Friday, January 23, 2015

Predatory Mortgage Loan Practices Act

Predatory Home Loan Practices Act


For years potential home buyers have had to proceed with caution when shopping for a mortgage or seeking to refinance a pre-existing mortgage. The possibility of becoming a victim of predatory lending practices was a very real fear. Sadly, too many borrowers are regularly deceived by unethical lending practices. One state has done something to change that. With the passing of the Predatory Home Loan Practices Act (PHLPA), Massachusetts seeks to help its residents obtain reasonable home loans without having to fear predatory lending.


The Facts


Predatory lending is typically levied against individuals with low credit scores who only qualify for subprime mortgage loans. The goal is to convince the borrower to refinance or purchase a home when the only financial benefit is to the lender.

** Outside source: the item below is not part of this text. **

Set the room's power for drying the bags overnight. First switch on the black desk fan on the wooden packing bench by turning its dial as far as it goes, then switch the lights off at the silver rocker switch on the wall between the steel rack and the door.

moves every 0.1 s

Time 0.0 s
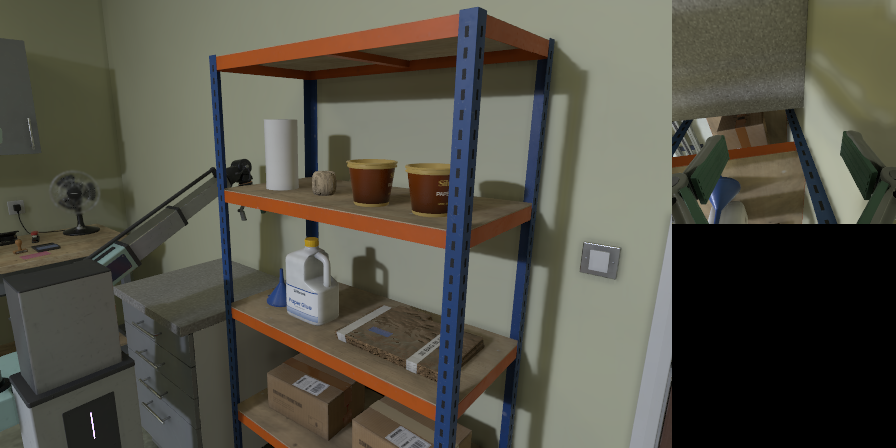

Some predatory lending tactics include excessive mortgage fees, prepayment penalties and requiring home insurance policies beyond those required by the state. The PHLPA was signed into law in August of 2004 and regulates the income requirements and documentation requirements a buyer must meet in order to qualify for financing. The PHLPA strictly prohibits the structuring of a loan to a borrower without the "reasonable belief" that a borrower will be able to successfully make payments on the loan.


Features


The new regulations that PHLPA sets forth require lenders to more closely scrutinize a potential borrower's finances in order to decide whether or not that buyer can afford to purchase the property. The monthly payments set by the lender cannot exceed 50 percent of the borrower's gross monthly income. In the event that the borrower opts for an adjustable interest rate, payments on the mortgage may never be more than twice as much monthly as previous payments were. If the borrower needs to extend or modify payments on the loan in order to avoid foreclosure, the lender is required to assist the borrower in doing so without charging fees for the service.


Benefits


The benefits of PHLPA are substantial for consumers. By restricting the amount of fees a lender can charge, especially loan origination fees, more families are able to afford to purchase a home. Of those families that make home purchases, less will suffer foreclosures due to the restrictions placed on payment increases. In the event a family needs to sell a home, the lack of prepayment penalties will make it easier and more affordable to quickly sell the property and purchase something else. Helping homeowners avoid foreclosure also benefits the local government. Areas with a high number of foreclosures suffer more of an economic blow due to individuals lacking the money to effectively contribute to local businesses. Over time, businesses may leave the area or close down entirely--adding further injury to the local economy.


Drawbacks


Although designed to protect borrowers, PHLPA limits the financing options available. In addition, certain companies who had previously bought Massachusetts mortgage packages are now refusing to do so. The reasoning behind the decision is that the companies do not want to place themselves in legal jeopardy should the courts decide at any time that the original mortgage agreements were in violation of PHLPA regulations. If enough companies refuse to pick up mortgages on the secondary market, lenders will be forced to hold on to the mortgages and thus be left with less money to lend. This will hinder the economy in Massachusetts by limiting the amount of home loans a lender can distribute.


Significance


PHLPA is significant because it is the first time a state government has stepped into the private mortgage financing market in order to help protect consumers. The success or failure of PHLPA's economic impact will help determine the actions other state governments choose to take to limit predatory lending and prevent foreclosures.